In zijn show Comedians in Cars Getting Coffee , haalt Jerry Seinfeld zijn beroemde komiekgasten op in unieke, vintage auto's en neemt ze mee op de koffie. Toen Seinfeld bijvoorbeeld Seth Rogen ontving, deed hij dat in een gepensioneerde politieauto uit 1976 van Dodge Monaco. Het voertuig is een eerbetoon aan The Blue Brothers film. Seinfeld vond ook dat de Monaco Rogen op een unieke manier vertegenwoordigt.

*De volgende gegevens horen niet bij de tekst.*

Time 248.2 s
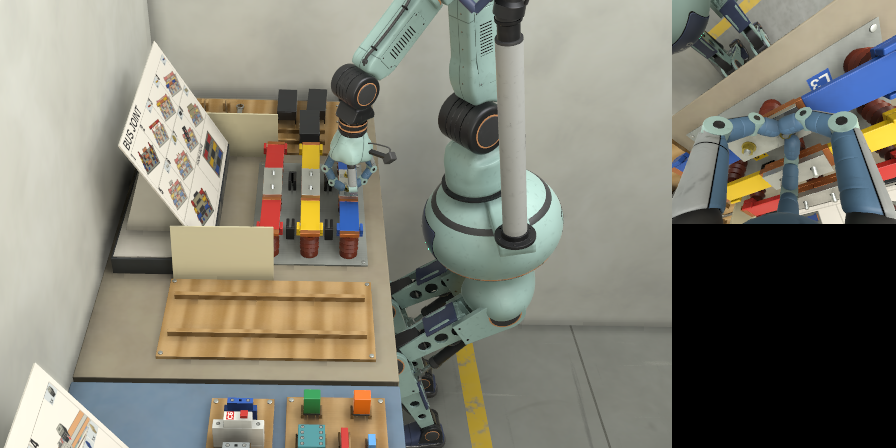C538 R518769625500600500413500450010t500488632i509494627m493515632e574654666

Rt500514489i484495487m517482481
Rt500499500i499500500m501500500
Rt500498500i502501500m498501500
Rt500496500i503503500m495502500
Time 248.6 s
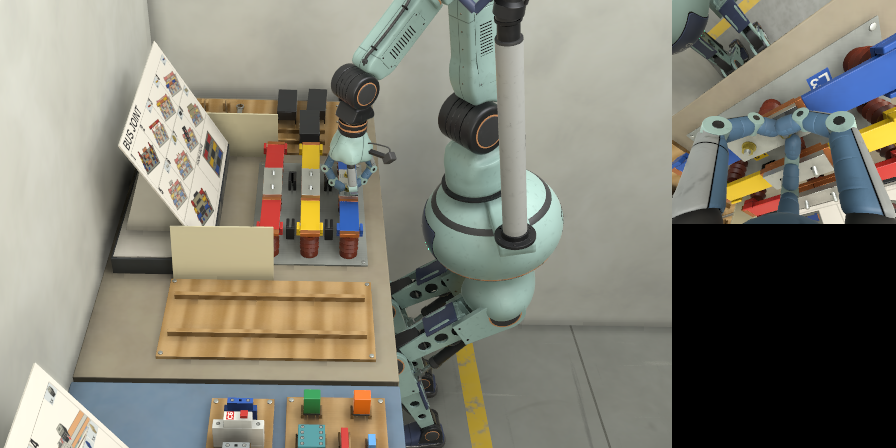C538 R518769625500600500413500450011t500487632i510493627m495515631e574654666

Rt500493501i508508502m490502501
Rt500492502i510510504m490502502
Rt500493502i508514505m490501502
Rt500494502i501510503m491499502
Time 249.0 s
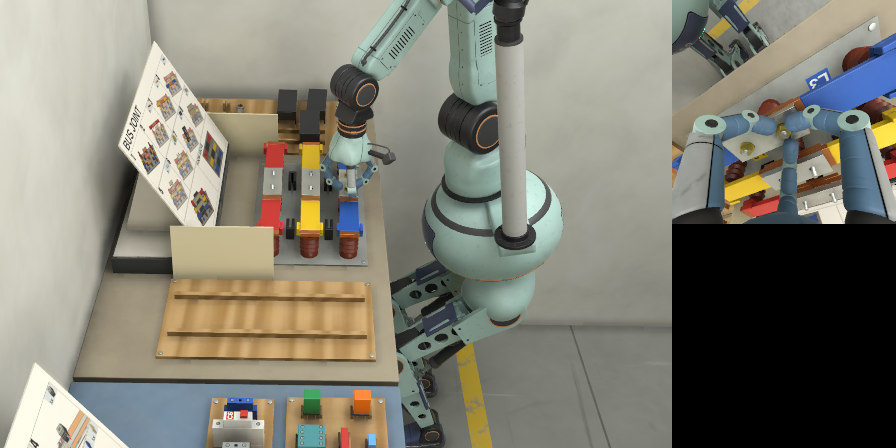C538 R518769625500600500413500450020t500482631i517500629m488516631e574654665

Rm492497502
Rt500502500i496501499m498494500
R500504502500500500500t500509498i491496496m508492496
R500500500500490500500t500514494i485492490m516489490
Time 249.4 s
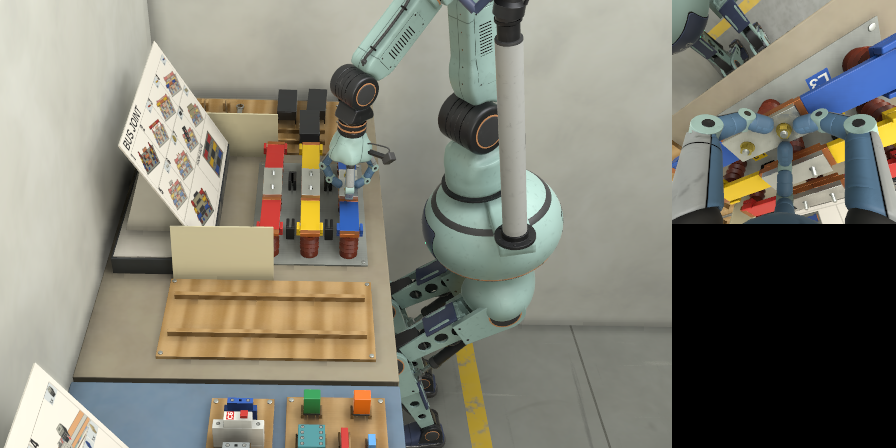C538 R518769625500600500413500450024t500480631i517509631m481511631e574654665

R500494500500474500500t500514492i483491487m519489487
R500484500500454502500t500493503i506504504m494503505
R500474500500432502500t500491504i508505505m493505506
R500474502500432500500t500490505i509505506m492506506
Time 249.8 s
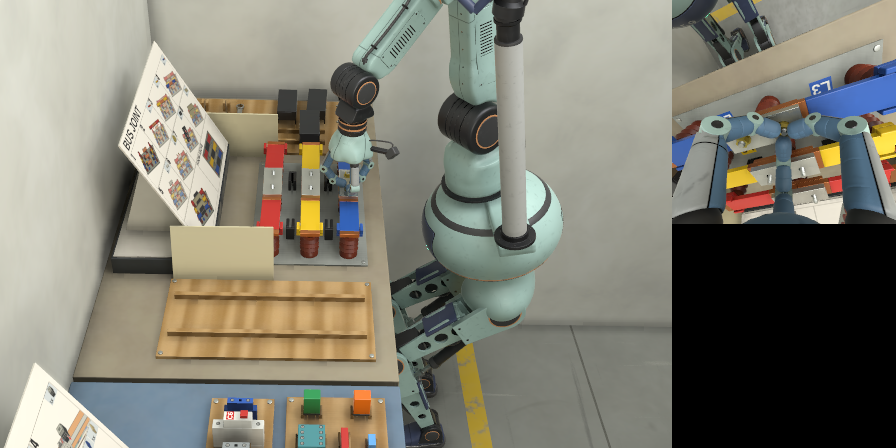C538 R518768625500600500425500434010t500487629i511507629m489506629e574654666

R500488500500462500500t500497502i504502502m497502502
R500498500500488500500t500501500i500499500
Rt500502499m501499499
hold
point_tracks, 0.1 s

Dodge introduceerde de Monaco in 1965 als uitrustingsniveau van de Custom 880. In 1966 was de naam zo populair dat de Monaco de 880 volledig verving. De Monaco zou vijf generaties lang het vlaggenschip van Dodge blijven. Dodge stopte uiteindelijk met de naam Monaco in 1992. Sindsdien is het een van de vergeten Mopars geworden, maar wordt wel gewaardeerd als een van de beste Amerikaanse politieauto's.
De derde generatie van de Dodge Monaco liep van 1974 tot 1977. The Blue Brothers film is voorzien van een 1974 Dodge Monaco gepensioneerde politieauto. Seinfeld pakte Rogan op in een gepensioneerde politieauto uit 1976 uit Dodge Monaco.
Steven Bollinger ontwierp geheel nieuw plaatwerk voor de Monaco uit 1974. De auto maakte een einde aan de verborgen koplampen van de tweede generatie (op alle auto's behalve de topversies) voor een brede, imposante voorkant.
Seinfeld's Monaco is een vierdeurs sedan die nog steeds tweekleurige politielak draagt. De stervormige insignes op de portieren van de auto en het opschrift 'Police' op de kofferbak zijn allemaal weggepoetst, maar hun omtrek is nog steeds zichtbaar. Het behoudt zelfs zijn stickers van de politie van Mount Prospect, Illinois.
Tijdens de show introduceert Seinfeld de auto als Royal Monaco. De Royal-uitvoering kwam standaard met een 360 kubieke inch (5,9 liter) V8. De 400 kubieke inch (7,2-liter) V8 was optioneel. Ondanks dat het een "Koninklijke" uitvoering is, is deze Dodge verre van de duurste auto's in Comedians in Cars Getting Coffee.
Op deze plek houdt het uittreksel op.